Ethical Wills

“Ethical wills are a way to share your values, blessings, life’s lessons, hopes and dreams for the future, love, and forgiveness with your family, friends, and community.” – Physician and hospice director Dr. Barry Baines of Minnesota

Below is Dr. Baines’  description of the concept of ethical wills, and advice on how to write them.   I am very supportive of estate planning or other clients who wish to use his or other resources to prepare ethical wills.  

“Ethical wills are not new. The Hebrew Bible first described ethical wills 3000 years ago (Genesis Ch. 49). References to this tradition are also found in the Christian Bible (John Ch. 15-18) and in other cultures.  Initially, ethical wills were transmitted orally. Over time, they evolved into written documents. ‘Ethical wills’ are not considered legal documents as compared to ‘living wills’ and your ‘last will and testament’ which are legal documents.

Today, ethical wills are being written by people at turning points and transitions in their lives and when facing challenging life situations. They are usually shared with family and community while the writer is still alive.  Ethical wills may be one of the most cherished and meaningful gifts you can leave to your family and community.

Writing an ethical will may seem difficult. However, it can be viewed as the writing of a love letter to your family. Ethical Wills can include personal and spiritual values, hopes, experiences, love, and forgiveness.
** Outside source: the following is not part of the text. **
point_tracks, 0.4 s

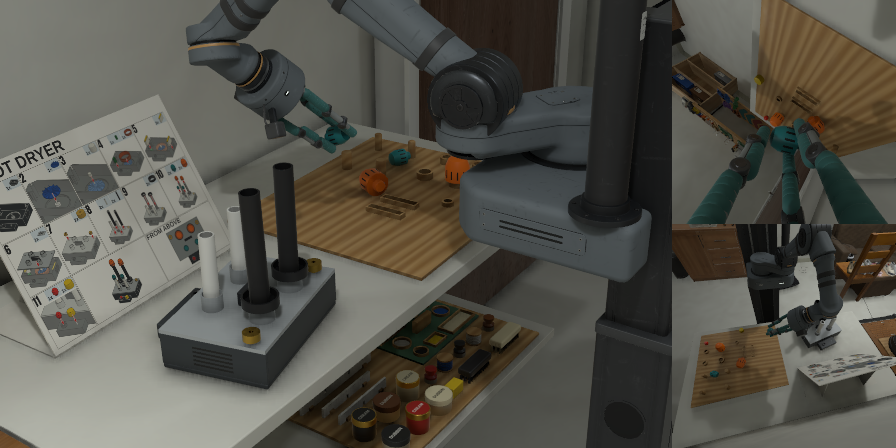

It may well be one of the most cherished gifts you can give to your family.”

 How To Write An Ethical Will:

Here are two different  approaches for creating your ethical will.

Approach #1

Using guided writing exercises to help you create content for your ethical will. 

Here are some ideas to help you get started.

  • Over time, write down ideas –a few words or a sentence or two about things like:
    • My beliefs and opinions
    • Things I did to act on my values
    • Things I learned from grandparents / parents / siblings / spouse / children
    • Things I learned from experience
    • Things for which I am grateful
    • My hopes for the future
  • Write about important events in your life
  • Imagine that you only had a limited time left to live. What would you regret not having done?
  • Save items that articulate your feelings, e.g., quotes, cartoons, etc
  • Review what you’ve collected after a few weeks or months
  • Clump related items together — patterns will emerge
  • Revise and expand the related categories into paragraphs
  • Arrange the paragraphs in an order that makes sense to you
  • Add an introduction and conclusion
  • Put this aside for a few weeks and then review and revise

Approach #2

Starting with a blank sheet of paper.

This is the most open-ended approach.  Keeping a journal or diary is an excellent way to write about your thoughts, feelings, and experiences. Over time, review what you’ve written.  Themes will emerge from which you can create a comfortable structure for your ethical will.

These and other approaches are treated thoroughly in Dr. Baines’ book, Ethical Wills: Putting Your Values on Paper.”